(Mushrooms risotto - Our recipe)
- 2 medium size Boletus edulis mushrooms or cultivated ones
- 4 tablespoons extra virgin olive oil
- 2 tablespoons dried chives
- 2 tablespoons fresh parsley, finely chopped (or 2 teaspoons dried one)
- 1 teaspoon dried bay leaf
- 100 ml (4 fl oz - 1/2 C) white dry wine
- 700 ml (25 fl oz - 3C) vegetable stock
- 200 g (7 oz) Italian arborio rice
- Parmesan, if you like
- Time:
preparation: 15 minutes
cooking: 20 minutes
- Difficulty:
medium
- Nutrition Facts (amount per serving):
Calories: XX (kCal) -
XX (kJ)
Protein: XX (g)
Total fat: XX (g)
Total carbohydrate: XX (g)
Sugars: XX (g)
Clean the mushrooms removing any lumps of earth and other impurities with the tip of a knife blade. Brush off grit and dirt with a toothbrush. Do not rinse them with running water; you could loose their delicate taste! Moisten some absorbent kitchen paper and clean them accurately. Slide them lengthways.
Put them in a saucepan with olive oil, herbs and some water. Simmer over a low flame until the water is well reduced.
Meanwhile prepare the vegetable stock and keep it over a weak flame so that it is not cold when the moment comes for its addition.
Add rice and cook for 3-4 minutes until it looks milky. Add wine, and simmer until absorbed, stirring. At this point add 2 ladlefuls of vegetable stock and simmer until absorbed, stirring. Keep on adding stock, ladle by ladle, until rice is tender.
Shortly before the end of cooking time, whip in grated Parmesan, if you like.
Serve after 5 minutes.
Note
- - You can also use frozen mushrooms or dried ones. You have to cook them in the same way of fresh ones. The dried mushrooms must be soaked.

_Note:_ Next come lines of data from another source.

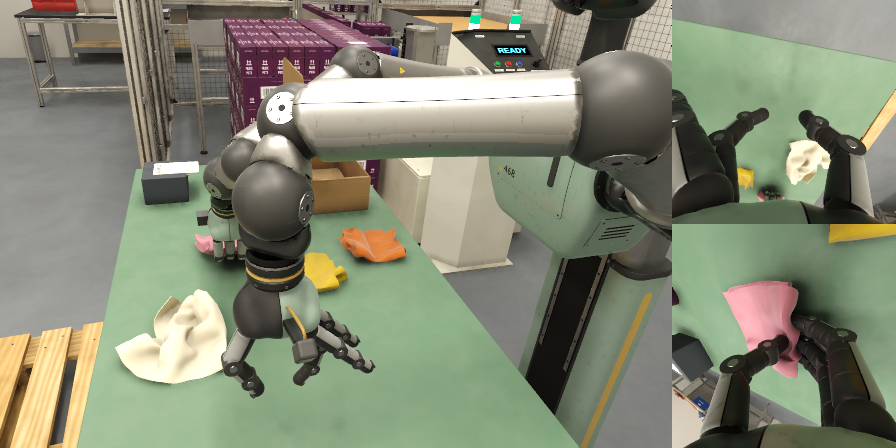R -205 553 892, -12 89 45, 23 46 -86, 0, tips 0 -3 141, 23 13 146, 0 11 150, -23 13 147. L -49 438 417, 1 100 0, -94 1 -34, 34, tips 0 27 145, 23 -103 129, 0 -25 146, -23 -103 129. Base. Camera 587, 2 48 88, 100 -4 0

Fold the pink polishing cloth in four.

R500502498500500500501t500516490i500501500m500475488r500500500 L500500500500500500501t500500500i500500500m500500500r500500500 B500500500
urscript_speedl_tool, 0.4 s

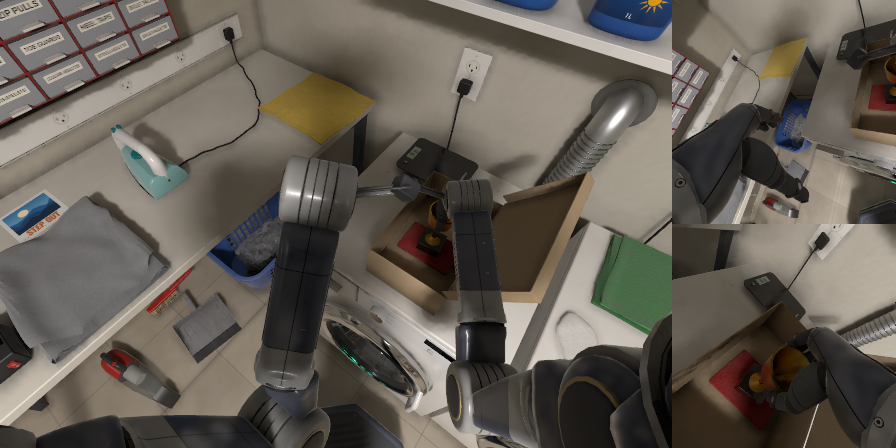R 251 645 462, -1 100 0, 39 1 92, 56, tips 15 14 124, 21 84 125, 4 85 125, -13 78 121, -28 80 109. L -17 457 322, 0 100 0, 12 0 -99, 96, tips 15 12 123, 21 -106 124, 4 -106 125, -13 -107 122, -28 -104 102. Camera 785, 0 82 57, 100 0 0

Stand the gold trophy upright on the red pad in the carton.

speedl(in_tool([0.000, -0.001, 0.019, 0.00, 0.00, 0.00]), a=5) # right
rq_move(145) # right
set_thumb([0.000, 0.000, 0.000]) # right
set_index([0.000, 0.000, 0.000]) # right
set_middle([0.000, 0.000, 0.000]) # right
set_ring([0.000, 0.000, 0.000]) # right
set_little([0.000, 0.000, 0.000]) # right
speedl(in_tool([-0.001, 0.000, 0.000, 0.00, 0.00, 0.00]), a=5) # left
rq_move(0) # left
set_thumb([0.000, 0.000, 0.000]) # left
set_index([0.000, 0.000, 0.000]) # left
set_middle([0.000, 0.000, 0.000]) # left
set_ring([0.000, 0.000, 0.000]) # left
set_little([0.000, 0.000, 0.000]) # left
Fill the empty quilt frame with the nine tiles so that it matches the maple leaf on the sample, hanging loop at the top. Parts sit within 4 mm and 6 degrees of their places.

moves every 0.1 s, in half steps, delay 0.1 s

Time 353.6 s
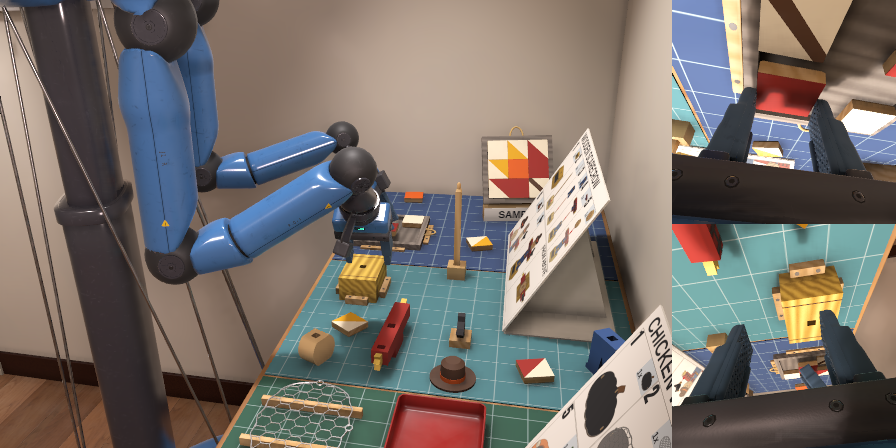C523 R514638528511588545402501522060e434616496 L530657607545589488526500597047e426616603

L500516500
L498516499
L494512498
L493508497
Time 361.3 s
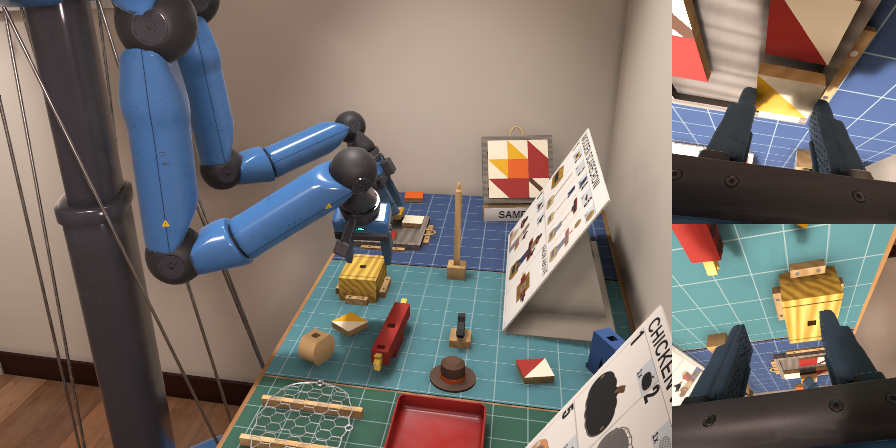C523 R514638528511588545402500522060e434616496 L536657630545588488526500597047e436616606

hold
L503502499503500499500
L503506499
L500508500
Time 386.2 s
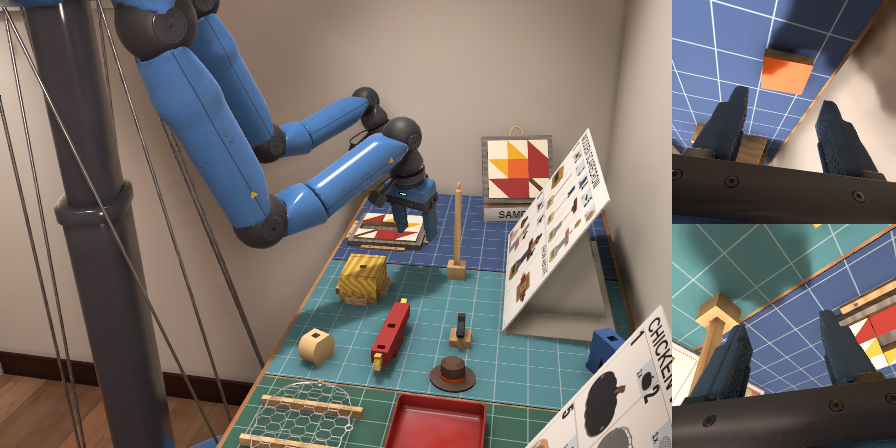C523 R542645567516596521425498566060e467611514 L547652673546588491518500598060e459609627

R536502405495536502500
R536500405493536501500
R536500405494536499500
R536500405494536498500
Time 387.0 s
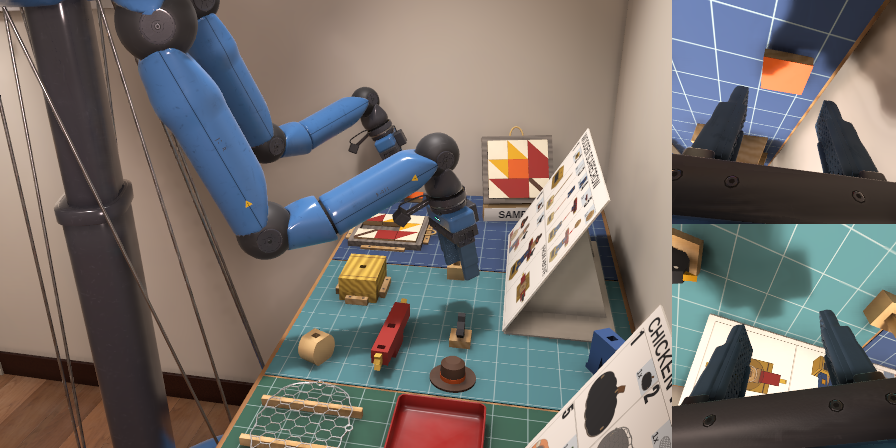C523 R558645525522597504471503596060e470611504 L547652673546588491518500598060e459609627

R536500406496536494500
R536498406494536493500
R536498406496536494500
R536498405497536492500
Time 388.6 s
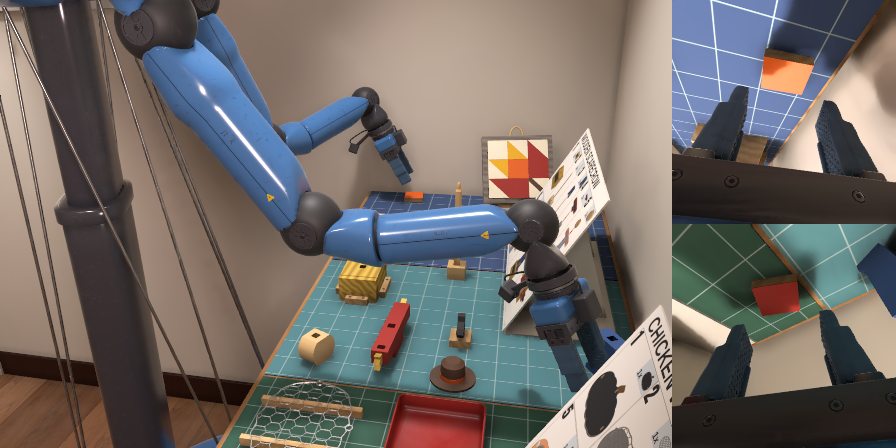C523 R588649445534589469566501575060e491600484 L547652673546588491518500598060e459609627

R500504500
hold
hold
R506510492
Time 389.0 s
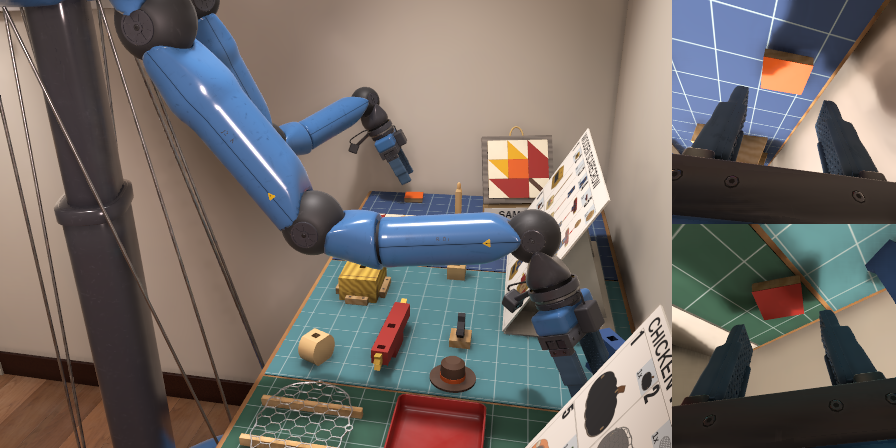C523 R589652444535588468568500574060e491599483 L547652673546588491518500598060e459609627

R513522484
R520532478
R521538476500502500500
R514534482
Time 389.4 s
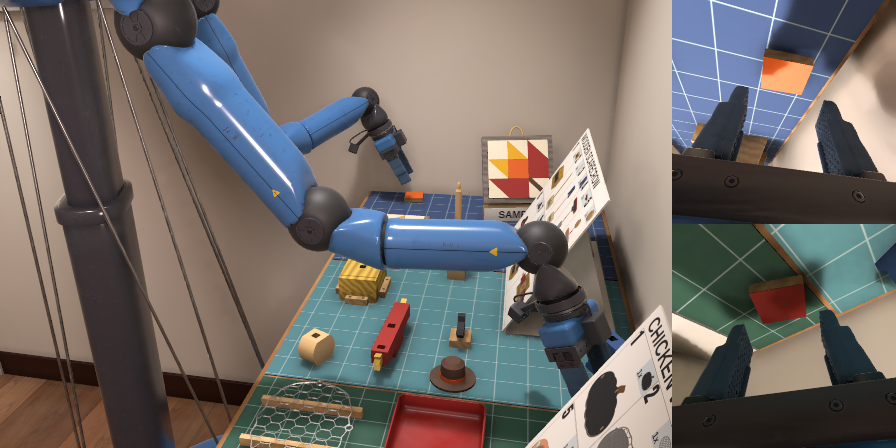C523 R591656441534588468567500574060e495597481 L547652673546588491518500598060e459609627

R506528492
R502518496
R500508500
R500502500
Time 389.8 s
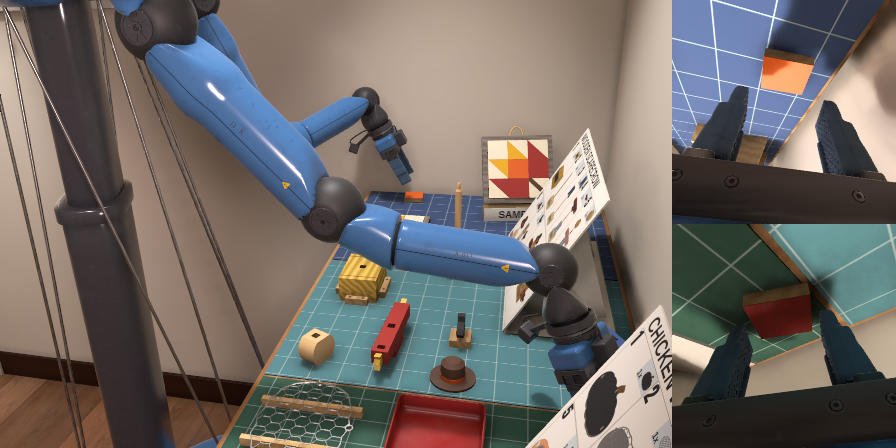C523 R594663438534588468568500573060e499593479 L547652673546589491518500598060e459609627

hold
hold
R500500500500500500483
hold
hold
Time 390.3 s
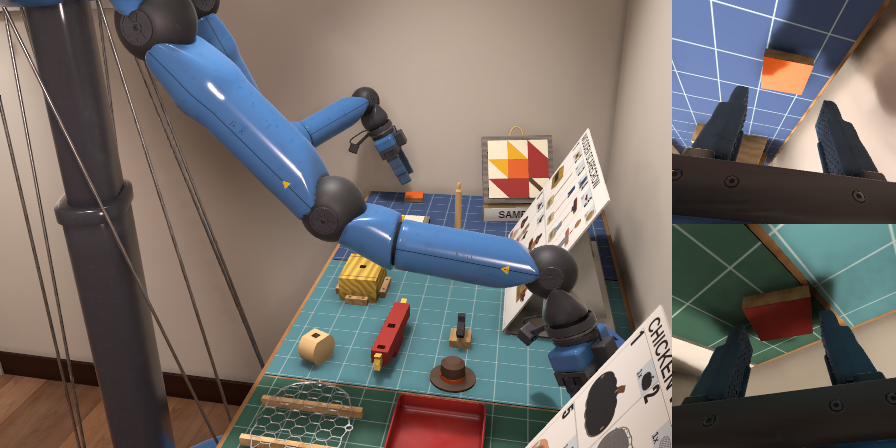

- - The white dry wine can be substituted with a sherry glass of "Marsala" (kind of Sicilian wine) or "Mirto" (kind of Sardinian liqueur). Above all we suggest you this substitution in the case of cultivated mushrooms.
- - You can also add saffron during the cooking, if you like it.
What's the right wine?
Monferrato chiaretto: a wine from Piedmont - Italy.